Il pissait du texte comme on dit si prosaïquement dans cette activité. Il se perdait en répétitions, s’égarait en métaphores creuses, se fourvoyait en calembours incertains, se perdait dans les arcanes d'un récit qui n'avait guère de sens. Il avait perdu la main quoique, pour une fois, les fautes de frappe ne fussent pas légion. Il avançait péniblement sur le chemin de cet écrit qui ne sortait pas du cœur, qui ne coulait pas de source et ne contenait nulle petite musique intime.

Il se prit alors au jeu de la confusion, singeant les mots tordus, en se contentant simplement de mots crochus, de glissades lexicales, de confusions sémantiques, d’approximations phoniques, manière sans talent de délayer ce vide qui ne faisait que s'accentuer. C’était laborieux, terne, d'une totale vacuité. Qui pourrait bien perdre son temps à la lecture de ce pensum ? Il se peut même que personne ne parvienne à aller jusqu'au bout de cet écrit si insipide !

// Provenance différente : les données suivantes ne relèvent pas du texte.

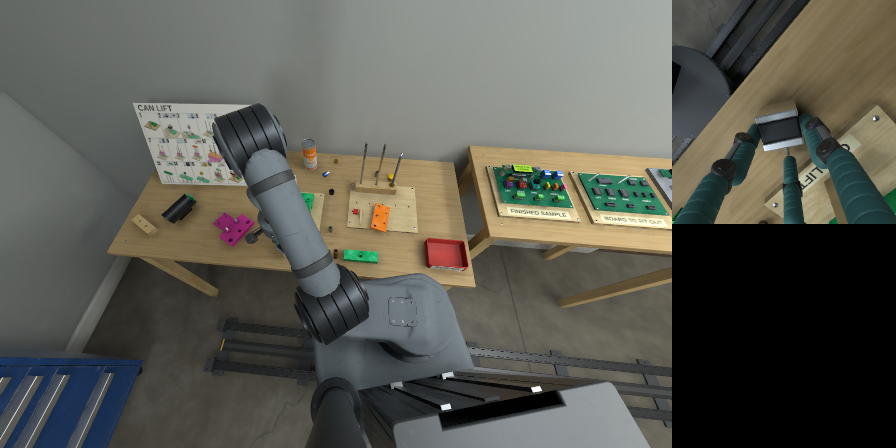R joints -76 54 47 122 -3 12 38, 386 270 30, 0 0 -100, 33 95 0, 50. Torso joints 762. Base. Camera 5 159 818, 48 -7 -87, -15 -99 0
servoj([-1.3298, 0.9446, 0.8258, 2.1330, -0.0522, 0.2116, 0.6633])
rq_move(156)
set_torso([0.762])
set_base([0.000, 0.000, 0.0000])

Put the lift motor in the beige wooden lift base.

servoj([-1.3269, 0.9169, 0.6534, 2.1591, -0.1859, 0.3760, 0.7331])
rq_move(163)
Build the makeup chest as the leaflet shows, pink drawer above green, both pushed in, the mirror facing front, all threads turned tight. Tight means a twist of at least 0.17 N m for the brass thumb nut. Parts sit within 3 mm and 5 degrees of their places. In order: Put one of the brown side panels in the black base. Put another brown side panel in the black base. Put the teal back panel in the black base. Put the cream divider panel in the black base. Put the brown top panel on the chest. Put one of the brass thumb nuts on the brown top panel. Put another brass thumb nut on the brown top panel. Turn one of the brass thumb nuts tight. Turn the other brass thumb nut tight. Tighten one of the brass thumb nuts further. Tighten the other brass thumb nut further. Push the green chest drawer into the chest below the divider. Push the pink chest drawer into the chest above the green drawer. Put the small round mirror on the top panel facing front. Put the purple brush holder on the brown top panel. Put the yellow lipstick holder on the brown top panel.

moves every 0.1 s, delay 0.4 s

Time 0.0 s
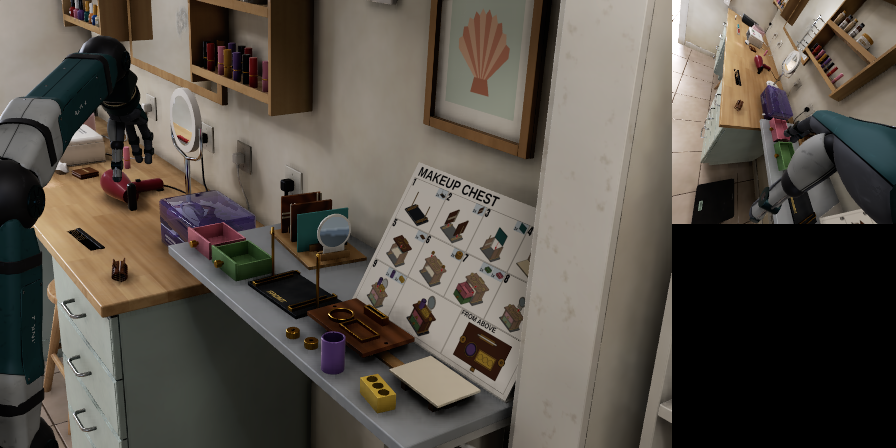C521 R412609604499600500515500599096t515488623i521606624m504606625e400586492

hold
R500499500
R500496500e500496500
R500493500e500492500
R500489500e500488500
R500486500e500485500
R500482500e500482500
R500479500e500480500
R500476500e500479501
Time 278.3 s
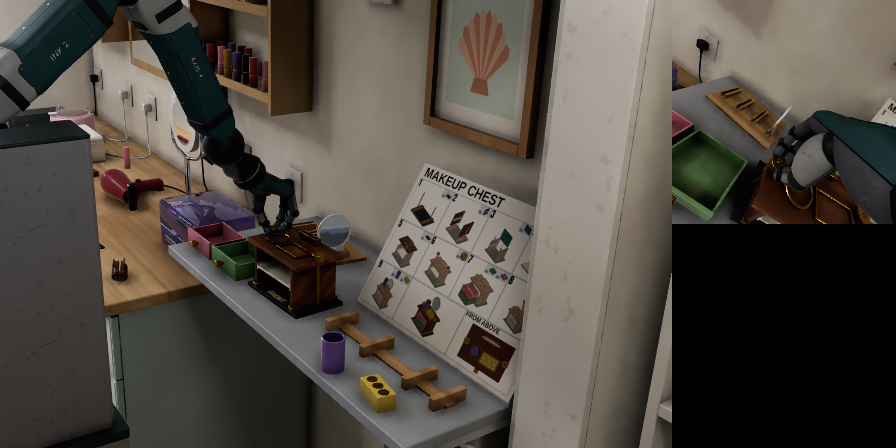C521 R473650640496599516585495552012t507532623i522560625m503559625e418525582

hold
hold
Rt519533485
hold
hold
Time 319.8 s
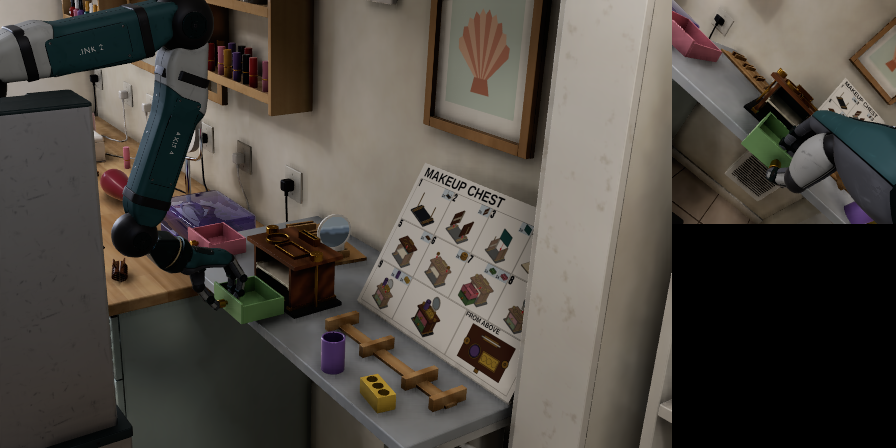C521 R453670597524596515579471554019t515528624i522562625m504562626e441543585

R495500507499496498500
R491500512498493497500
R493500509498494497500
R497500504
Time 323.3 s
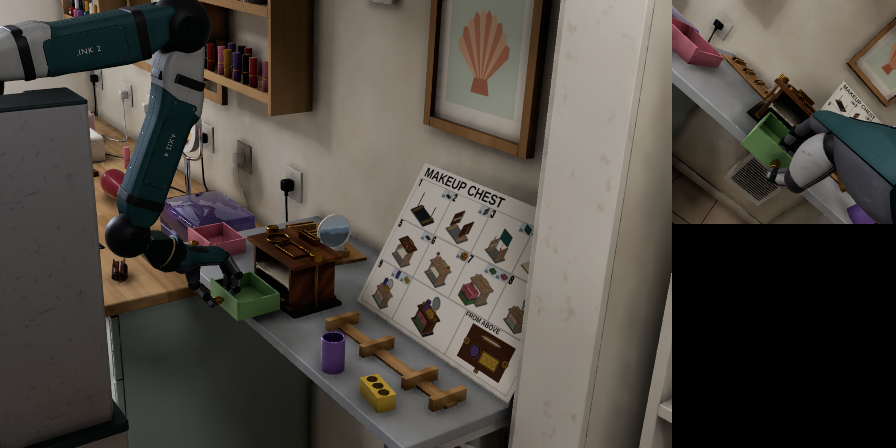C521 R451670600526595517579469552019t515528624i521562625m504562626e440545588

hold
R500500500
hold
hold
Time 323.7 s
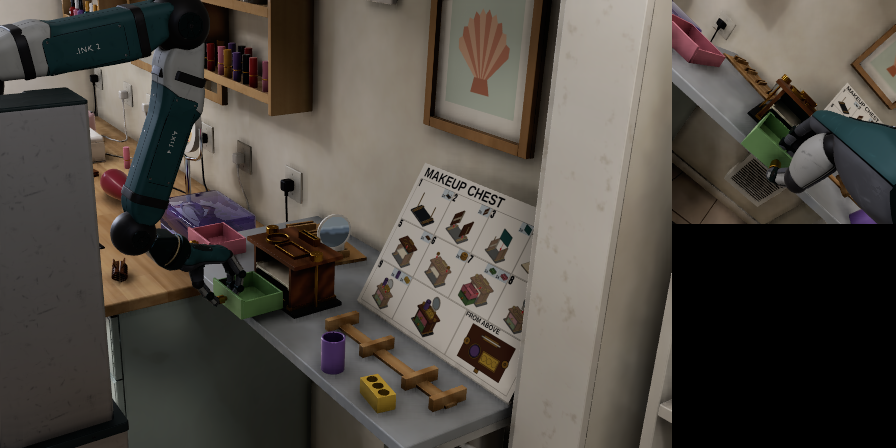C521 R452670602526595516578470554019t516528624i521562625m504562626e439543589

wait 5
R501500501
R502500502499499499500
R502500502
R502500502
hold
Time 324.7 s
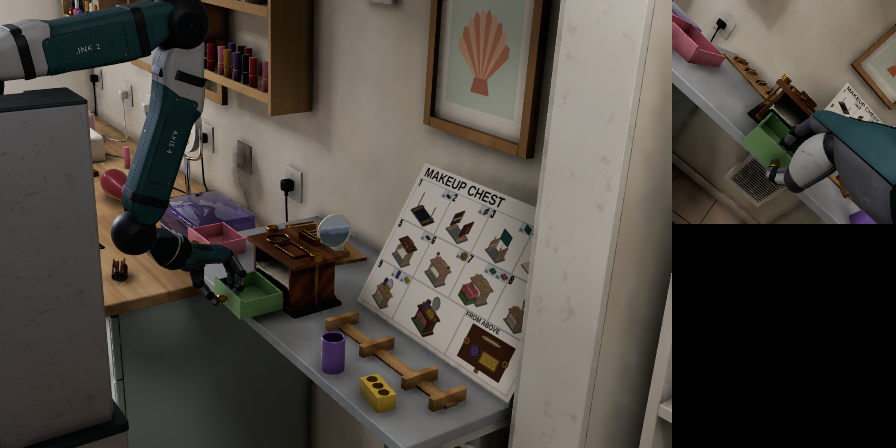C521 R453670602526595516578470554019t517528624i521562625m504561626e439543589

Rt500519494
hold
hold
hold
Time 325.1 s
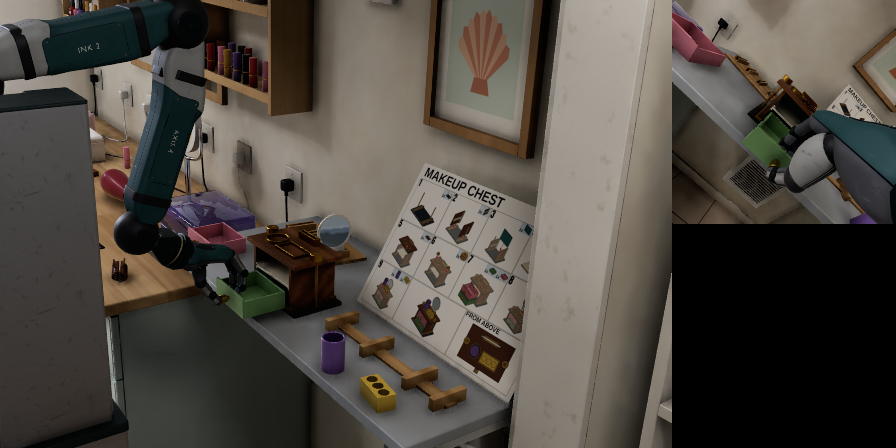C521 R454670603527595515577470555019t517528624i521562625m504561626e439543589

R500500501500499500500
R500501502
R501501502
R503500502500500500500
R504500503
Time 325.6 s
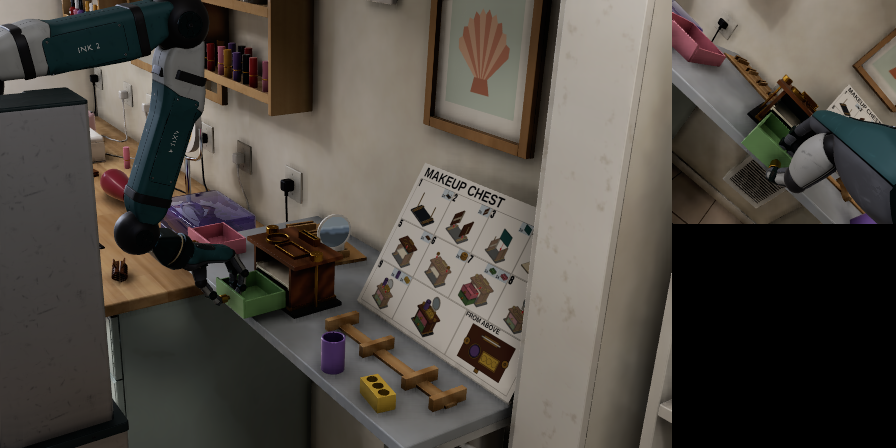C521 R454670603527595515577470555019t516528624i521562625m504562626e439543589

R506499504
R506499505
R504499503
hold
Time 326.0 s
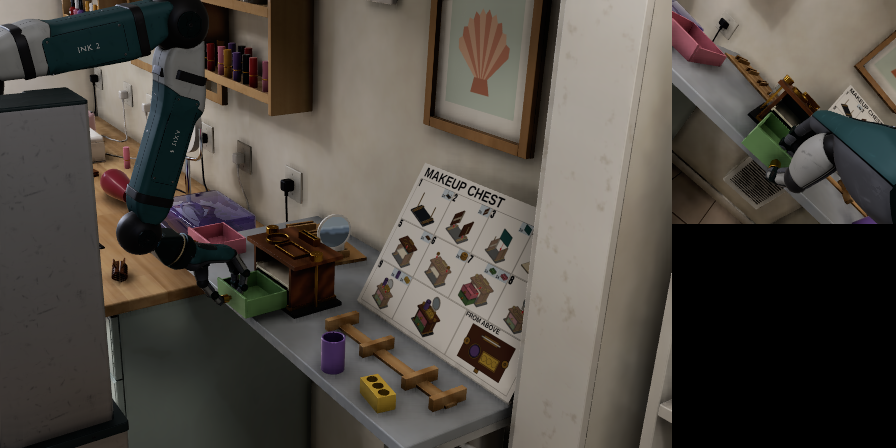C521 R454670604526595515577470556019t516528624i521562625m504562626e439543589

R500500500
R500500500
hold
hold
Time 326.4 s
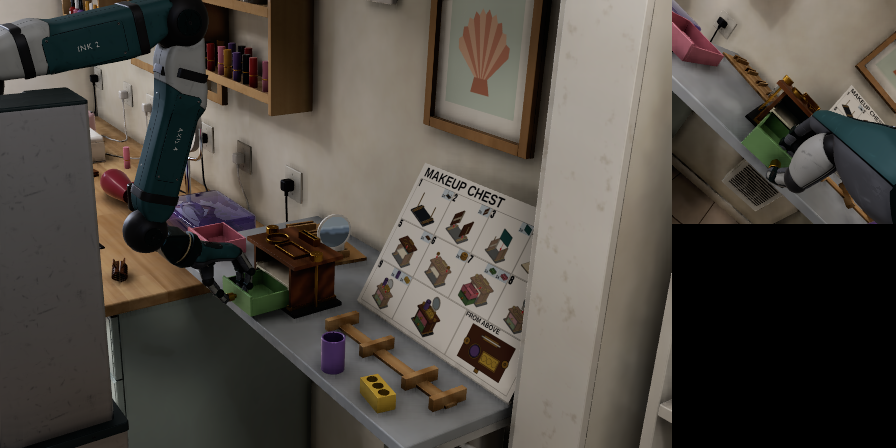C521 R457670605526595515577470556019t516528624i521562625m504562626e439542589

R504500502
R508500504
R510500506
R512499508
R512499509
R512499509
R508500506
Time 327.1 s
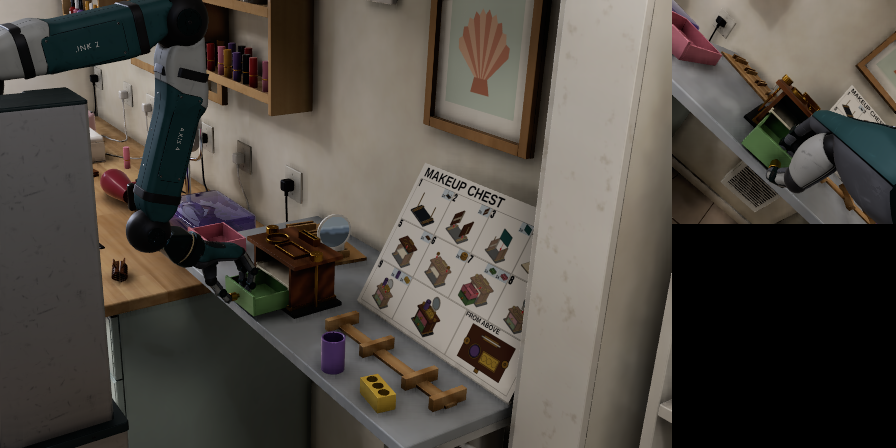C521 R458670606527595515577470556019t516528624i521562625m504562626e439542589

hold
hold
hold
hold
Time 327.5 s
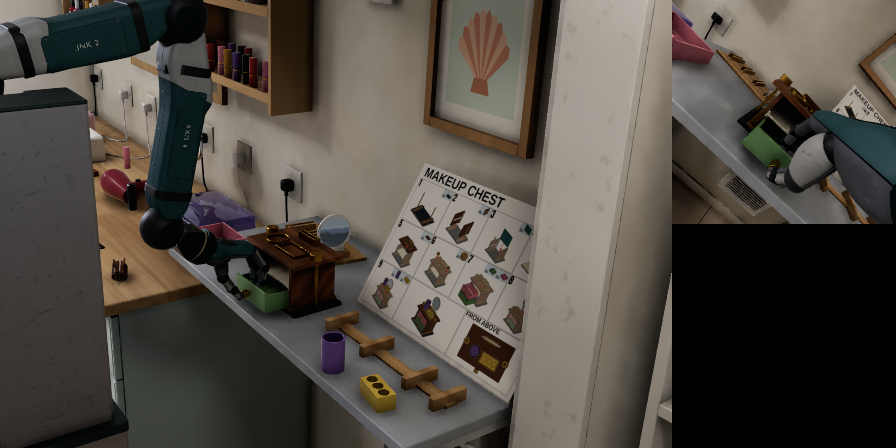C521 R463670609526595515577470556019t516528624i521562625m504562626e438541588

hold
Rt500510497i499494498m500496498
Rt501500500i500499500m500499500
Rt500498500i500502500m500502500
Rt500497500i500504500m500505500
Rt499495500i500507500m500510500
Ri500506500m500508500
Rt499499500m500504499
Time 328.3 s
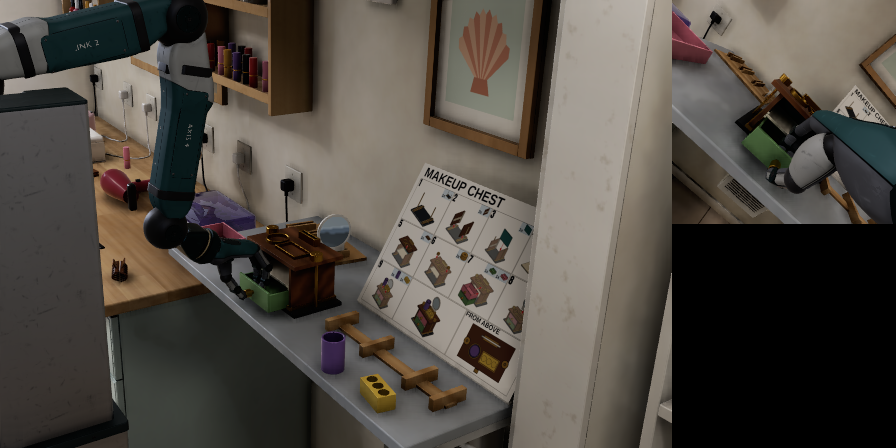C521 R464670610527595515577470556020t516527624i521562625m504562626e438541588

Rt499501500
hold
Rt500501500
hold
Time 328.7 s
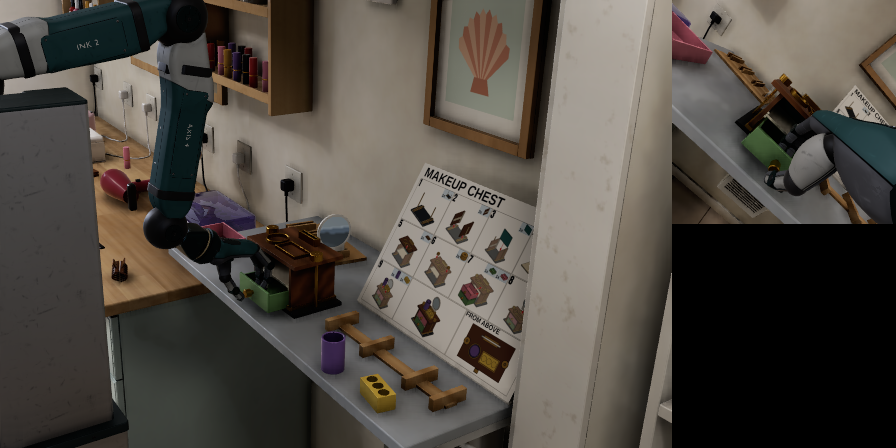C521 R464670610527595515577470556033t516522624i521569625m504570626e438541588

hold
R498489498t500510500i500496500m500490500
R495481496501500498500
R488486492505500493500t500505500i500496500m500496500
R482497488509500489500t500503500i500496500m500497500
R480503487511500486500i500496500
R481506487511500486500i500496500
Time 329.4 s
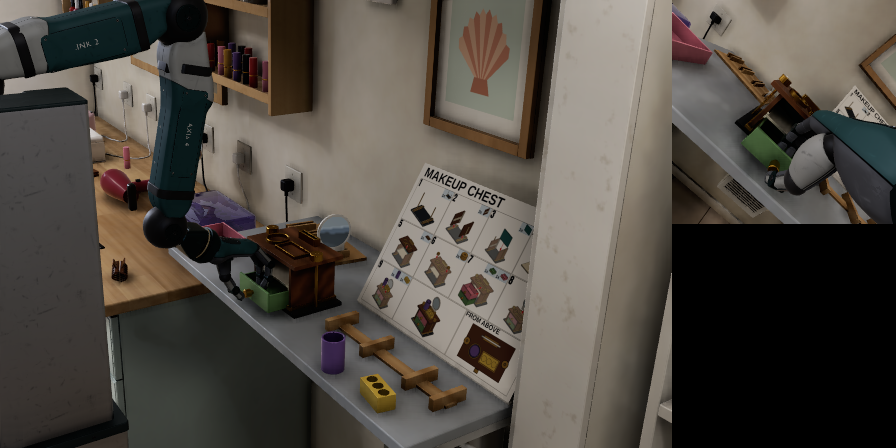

L'auteur, pas même un écrivain en devenir, tirait la langue, suait encre et eau pour remplir sa page, cherchant à dépasser les quatre mille caractères qu'il s'imposait comme barre à franchir. Obnubilé par cet objectif, tracassé par l'absence de fluidité de sa prose, entièrement focalisé par cette succession inepte de mots et de phrases, il en avait oublié d'enregistrer ce qui ne pouvait que mériter le vocable de torchon.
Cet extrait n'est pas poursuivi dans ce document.